Philippe Herreweghe and the Hungarian National Philharmonic Orchestra
We're broadcasting this performance live!
In spite of the fact that the current extraordinary situation prevents us all from meeting at Müpa Budapest in person, we would still like to make the coming days nicer and more uplifting. This is why we are going to transmit our live performance, without an audience, on our website, Facebook page and YouTube channel.
We look forward to welcoming you to the event, through your screen!
Joining the Hungarian National Philharmonic to pay homage to Beethoven in the 250th anniversary of his birth with performances of the composer's second and fifth symphonies will be one of the greatest conductors of our time: Philippe Herreweghe. Although these compositions are frequently played core works, Herreweghe is an artist with an exploratory bent, always seeking out new details previously considered unworthy of note. This means we can be sure that this concert will have lots of exciting surprises to offer.

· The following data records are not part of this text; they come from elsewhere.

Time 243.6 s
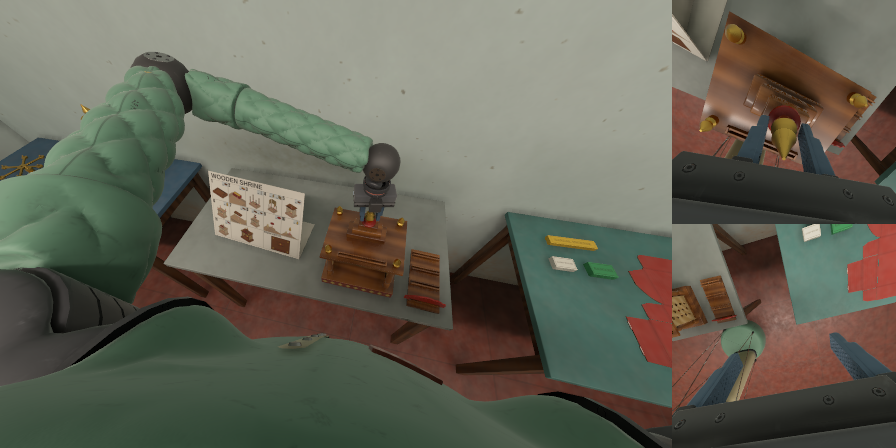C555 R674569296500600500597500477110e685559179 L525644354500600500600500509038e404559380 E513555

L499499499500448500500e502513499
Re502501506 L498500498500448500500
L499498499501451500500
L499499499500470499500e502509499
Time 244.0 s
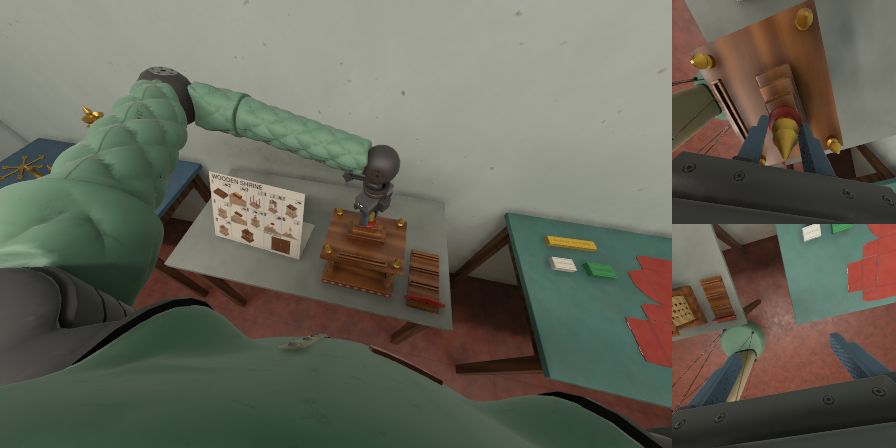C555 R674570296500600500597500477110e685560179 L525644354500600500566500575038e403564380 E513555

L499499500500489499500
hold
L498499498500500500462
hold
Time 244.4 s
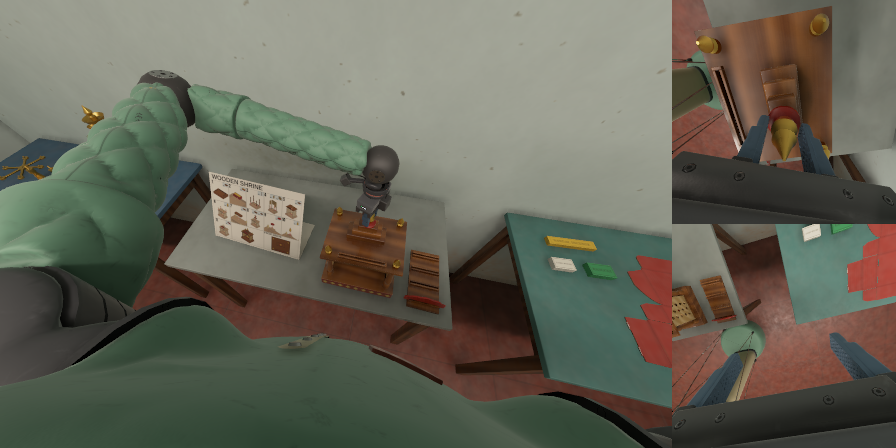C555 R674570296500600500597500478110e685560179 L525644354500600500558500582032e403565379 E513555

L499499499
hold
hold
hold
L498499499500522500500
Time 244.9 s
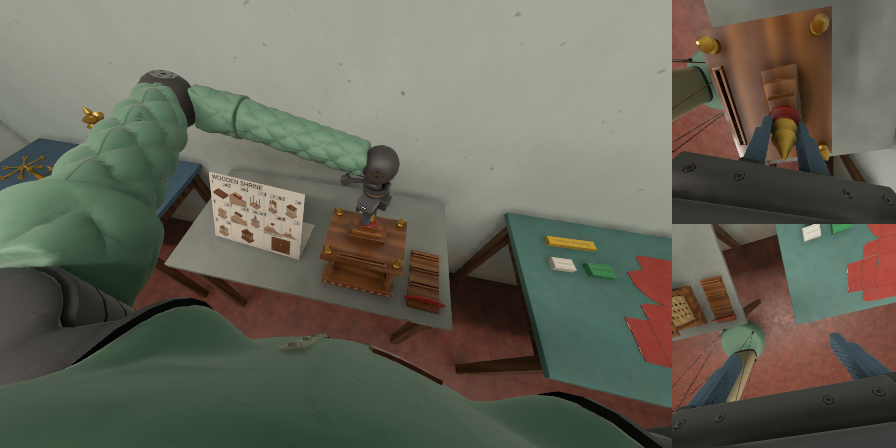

The Belgian conductor is a remarkably sensitive musician - and no wonder, either, as he also trained as a doctor and psychiatrist alongside his music studies. A leading figure of historically informed performance, he quickly realised that this concept was well worth applying not only to interpreting works from the Baroque and Classical periods, but later periods as well. Although it is most often with his own ensembles- the Collegium Vocale Gent, as well as La Chapelle Royale, which plays on period instruments, and the Orchestre des Champs-Élysées, experts in the Classical and Romantic repertoires - that he makes his concert appearances, in this case he will be taking the podium as the guest conductor of the Hungarian National Philharmonic to amaze the audience sitting behind their screens with his interpretations that cut to the essence. These two symphonies by Beethoven, the second and the fifth, represent two different periods of the composer's career: the former is still Classical, although already with many revolutionary features, while the latter presages Romanticism, not only with its drama and the volume of its symphonic sound, but also through the thematic unity that is palpable throughout the work. It is a thrilling pairing, one that promises more than carefree enjoyment: it also entices one to think. The presence of Herreweghe and the Hungarian National Philharmonic together on the stage can be considered a guarantee that this reading will be one free of all the usual elements.